Do we have a fully committed partner in the FDA? It is not yet clear, but we would not have the commitments at all without the powerful efforts and advocacy of the ALS patient community.

Quoting our own Eric Valor: “To our supporters: Our combined activism actually moved the mountain a little and with continued support we firmly believe we together can actually achieve the goal. PALS, CALS, family, and friends are on the verge of changing history for ALS and all other neurological diseases.”

Keep up the pressure!

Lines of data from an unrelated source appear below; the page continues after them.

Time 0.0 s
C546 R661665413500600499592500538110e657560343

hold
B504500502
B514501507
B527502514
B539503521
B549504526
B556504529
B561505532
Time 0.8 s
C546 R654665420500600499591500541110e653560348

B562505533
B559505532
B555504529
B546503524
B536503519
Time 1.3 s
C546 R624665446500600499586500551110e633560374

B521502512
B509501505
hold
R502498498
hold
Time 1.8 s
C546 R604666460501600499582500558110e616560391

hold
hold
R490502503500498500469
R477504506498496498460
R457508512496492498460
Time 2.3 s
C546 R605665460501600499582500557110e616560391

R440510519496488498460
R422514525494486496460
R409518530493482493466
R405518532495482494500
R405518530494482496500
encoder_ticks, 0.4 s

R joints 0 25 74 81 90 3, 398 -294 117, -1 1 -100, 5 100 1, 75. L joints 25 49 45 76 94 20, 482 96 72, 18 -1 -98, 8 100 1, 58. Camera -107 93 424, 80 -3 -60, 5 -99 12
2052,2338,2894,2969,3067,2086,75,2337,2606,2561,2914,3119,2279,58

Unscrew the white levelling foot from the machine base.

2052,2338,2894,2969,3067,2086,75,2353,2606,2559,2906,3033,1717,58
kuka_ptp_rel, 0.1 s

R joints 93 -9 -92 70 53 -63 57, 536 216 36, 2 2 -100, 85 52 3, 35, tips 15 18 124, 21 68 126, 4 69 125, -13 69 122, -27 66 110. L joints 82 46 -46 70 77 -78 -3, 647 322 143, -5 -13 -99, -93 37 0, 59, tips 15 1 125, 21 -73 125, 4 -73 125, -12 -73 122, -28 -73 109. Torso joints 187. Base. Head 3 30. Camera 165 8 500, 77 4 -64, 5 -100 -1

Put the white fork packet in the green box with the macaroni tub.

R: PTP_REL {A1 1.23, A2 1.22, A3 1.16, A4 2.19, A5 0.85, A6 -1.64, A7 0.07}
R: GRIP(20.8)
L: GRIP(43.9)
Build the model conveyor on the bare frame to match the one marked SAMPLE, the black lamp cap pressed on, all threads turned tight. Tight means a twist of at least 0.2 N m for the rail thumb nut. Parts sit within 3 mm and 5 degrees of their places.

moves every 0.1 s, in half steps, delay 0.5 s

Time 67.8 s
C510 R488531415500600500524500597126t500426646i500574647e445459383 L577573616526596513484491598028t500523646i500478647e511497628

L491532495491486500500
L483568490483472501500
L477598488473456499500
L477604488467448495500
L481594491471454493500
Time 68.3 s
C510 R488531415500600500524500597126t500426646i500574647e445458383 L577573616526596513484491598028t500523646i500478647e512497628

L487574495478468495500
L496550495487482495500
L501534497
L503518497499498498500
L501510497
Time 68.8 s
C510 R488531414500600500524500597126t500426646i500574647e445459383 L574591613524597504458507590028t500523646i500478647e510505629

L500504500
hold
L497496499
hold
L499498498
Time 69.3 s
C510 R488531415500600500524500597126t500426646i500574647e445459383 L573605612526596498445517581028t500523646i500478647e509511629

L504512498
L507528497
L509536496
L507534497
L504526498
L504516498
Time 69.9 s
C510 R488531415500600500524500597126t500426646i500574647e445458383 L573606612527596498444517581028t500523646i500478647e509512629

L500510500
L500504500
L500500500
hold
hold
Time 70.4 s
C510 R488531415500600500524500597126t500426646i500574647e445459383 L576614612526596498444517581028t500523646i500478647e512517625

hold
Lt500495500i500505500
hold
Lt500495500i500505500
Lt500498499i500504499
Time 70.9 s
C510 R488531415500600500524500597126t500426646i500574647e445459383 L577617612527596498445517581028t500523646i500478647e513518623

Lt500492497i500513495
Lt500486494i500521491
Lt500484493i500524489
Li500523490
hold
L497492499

Continue to e-mail the FDA urging them to work flexibly, creatively and with a sense of urgency with us, Genervon and other drug companies working to bring new treatments to ALS patients!

Let your elected representatives in Washington know that ALS patients continue to:

• Wait for the first very promising ALS drug in more than 20 years to reach them!

• Question whether we have an FDA that is fully engaged with PALS and CALS and understands the need for speed, flexibility and faster delivery of medical progress!

• Doubt that FDA has accepted the intent of Congress regarding the use of AAP and the incorporation of the patient perspective into its decision-making for diseases like ALS!

FDA has been given the opportunity to prove itself! Let’s make sure it stays front and center on their radar screen!